A coordenação da complexa logística de repatriamento o deixou sem dormir durante dias, recorda Hoti, tomando um gole de café. Seu país não tem relações diplomáticas oficiais com os curdos das Forças Democráticas Sírias (SDF), que controlam uma grande área no norte sírio. Foram os americanos – aliados da coalizão militar liderada pelos curdos e com tropas estacionadas na região – que tornaram possíveis a operação.
O aeroporto de Pristina estava fechado ao público quando 32 mulheres, 74 crianças e quatro homens chegaram ao Kosovo em abril, sendo, em seguida, transportados em carros com vidros escurecidos. Os homens foram enviados para a prisão de alta segurança de Podujeve; as mulheres e crianças, ao centro de recepção de Vranidol, para realização de exames médicos e psicológicos.
"Nós devemos ter em mente que eles sofreram muito nos últimos meses. Eles estavam em campos com muitos problemas: sem comida, sem higiene e outras questões", lembra Hoti. Mas a parte mais difícil do trabalho com os repatriados do EI ainda espera o Estado mais jovem da Europa: "Pense na ideologia que está em suas mentes. Lidar com todas essas pessoas será um processo desafiador."
Com o califado na cabeça
Isso fica claro no encontro com Vlora (nome fictício dado pela redação, pois o verdadeiro deve permanecer em sigilo) de volta ao país há quase seis meses. Como todos os demais repatriados, ela está sob vigilância e em prisão domiciliar na fazenda de seus pais, num lugarejo agrícola kosovar. Ela se senta à sombra de um carvalho enquanto galos cantam, um gato vagueia e girassóis balançam ao vento. A cena parece idílica, mas as janelas quebradas da casa testemunham a pobreza.
As outras mulheres da família usam saias amplas e coloridas, mas Vlora, não. Só se vê dela o que revela a fenda estreita sobre os olhos. O resto da jovem de 22 anos desaparece sob o niqab preto que a cobre da cabeça aos pés. Durante a conversa, ela esfrega constantemente as mãos.

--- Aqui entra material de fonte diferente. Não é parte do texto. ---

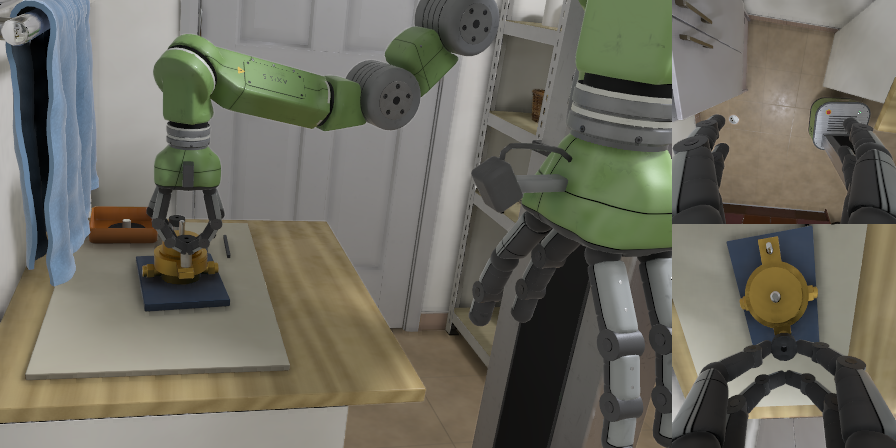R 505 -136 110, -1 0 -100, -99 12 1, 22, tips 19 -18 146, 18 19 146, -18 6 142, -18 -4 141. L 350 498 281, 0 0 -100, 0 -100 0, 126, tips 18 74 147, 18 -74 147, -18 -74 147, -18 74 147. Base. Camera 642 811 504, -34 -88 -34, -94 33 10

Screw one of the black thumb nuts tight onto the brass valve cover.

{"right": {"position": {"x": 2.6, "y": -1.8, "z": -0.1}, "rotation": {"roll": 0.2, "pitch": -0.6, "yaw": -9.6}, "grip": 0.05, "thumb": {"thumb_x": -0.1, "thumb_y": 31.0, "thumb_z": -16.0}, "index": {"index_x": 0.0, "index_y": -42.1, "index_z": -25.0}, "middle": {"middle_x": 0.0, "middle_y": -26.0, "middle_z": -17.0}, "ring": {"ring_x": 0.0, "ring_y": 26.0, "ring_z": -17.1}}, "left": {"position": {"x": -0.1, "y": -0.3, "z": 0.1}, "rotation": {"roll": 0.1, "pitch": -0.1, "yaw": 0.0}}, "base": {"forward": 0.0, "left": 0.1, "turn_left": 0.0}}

Vlora viveu por cinco anos no "califado" terrorista. Mesmo em casa, ela não quer retirar o véu islâmico. A religião ainda desempenha um papel importante em sua vida, diz, enquanto o filho de dois anos anda pelo jardim com sapatos maiores que seus pés. A família pede à DW para manter em segredo o sexo da criança, para não permitir uma identificação.
Aos 22 anos, viúva duas vezes
A criança nunca conhecerá o pai. "Eu estava por perto quando ele foi morto", diz Vlora. "Nós estávamos juntos pouco antes de acontecer. Então ele saiu e foi atingido por um foguete." Ele foi o segundo dos três combatentes com os quais Vlora se casou, em seus poucos anos de vida.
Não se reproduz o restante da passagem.